Precipitation of PEG/Carboxyl-Modified Gold Nanoparticles with Magnesium Pyrophosphate: A New Platform for Real-Time Monitoring of Loop-Mediated Isothermal Amplification.

Gold nanoparticles have proven to be promising for decentralized nucleic acid testing by virtue of their simple visual readout and absorbance-based quantification. A major challenge toward their practical application is to achieve ultrasensitive detection without compromising simplicity. The conventional strategy of thermocycling amplification is unfavorable (because of both instrumentation and preparation of thermostable oligonucleotide-modified gold nanoparticle probes). Herein, on the basis of a previously unreported co-precipitation phenomenon between thiolated poly(ethylene glycol)/11-mercaptoundecanoic acid co-modified gold nanoparticles and magnesium pyrophosphate crystals (an isothermal DNA amplification reaction byproduct), a new ultrasensitive and simple DNA assay platform is developed. The binding mechanism underlying the co-precipitation phenomenon is found to be caused by the complexation of carboxyl and pyrophosphate with free magnesium ions. Remarkably, poly(ethylene glycol) does not hinder the binding and effectively stabilizes gold nanoparticles against magnesium ion-induced aggregation (without pyrophosphate). In fact, a similar phenomenon is observed in other poly(ethylene glycol)- and carboxyl-containing nanomaterials. When the gold nanoparticle probe is incorporated into a loop-mediated isothermal amplification reaction, it remains as a red dispersion for a negative sample (in the absence of a target DNA sequence) but appears as a red precipitate for a positive sample (in the presence of a target). This results in a first-of-its-kind gold nanoparticle-based DNA assay platform with isothermal amplification and real-time monitoring capabilities.

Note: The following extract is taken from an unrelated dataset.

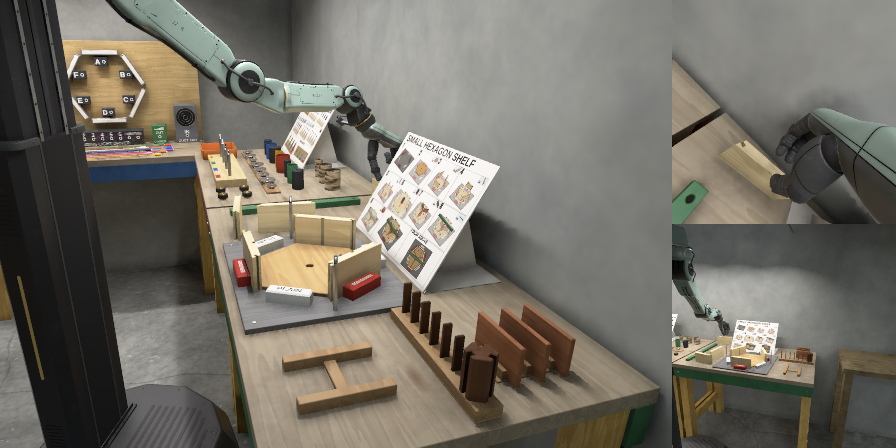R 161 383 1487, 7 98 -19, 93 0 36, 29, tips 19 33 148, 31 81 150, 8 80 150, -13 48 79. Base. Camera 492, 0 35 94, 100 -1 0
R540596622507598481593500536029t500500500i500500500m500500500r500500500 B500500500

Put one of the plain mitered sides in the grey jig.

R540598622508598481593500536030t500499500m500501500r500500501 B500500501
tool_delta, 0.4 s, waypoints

Platinum nanoparticles on reduced graphene oxide as peroxidase mimetics for the colorimetric detection of specific DNA sequence.

In this work, we developed a simple and sensitive colorimetric detection platform for specific DNA sequences by using peroxidase mimetics of platinum nanoparticles supported on reduced graphene oxide. This nanocomposite possessed the combined advantages of platinum nanoparticles (superior peroxidase-like activity) and reduced graphene oxide (π-stacking interaction with single-stranded but not double-stranded DNA). The catalytic activity was strongly dependent on the chloroplatinic acid-to-graphene oxide mass ratio during the synthesis step, with an optimum ratio of 7 : 1. Unlike natural peroxidase, the nanocomposite had excellent stability over wide ranges of temperature (4-90 °C) and pH (1-13). For DNA detection, the nanocomposite had higher affinity for the single-stranded probe (in the absence of target) than the probe-target duplex. The probe-bound nanocomposite was stabilized against salt-induced aggregation and thus upon the addition of 3,3',5,5'-tetramethylbenzidine and hydrogen peroxide to the supernatant, an intense blue color was generated. The linear range and limit of detection of this assay platform were 0.5-10 nM and 0.4 nM, respectively. Moreover, this platform featured high specificity that 3-base-mismatched sequence could be distinguished with the naked eye and 1-base-mismatched sequence with absorbance measurement. Furthermore, the applicability for real sample detection was demonstrated by polymerase chain reaction product analysis. Taken together, this new platform is well suited for point-of-care and on-site nucleic acid testing.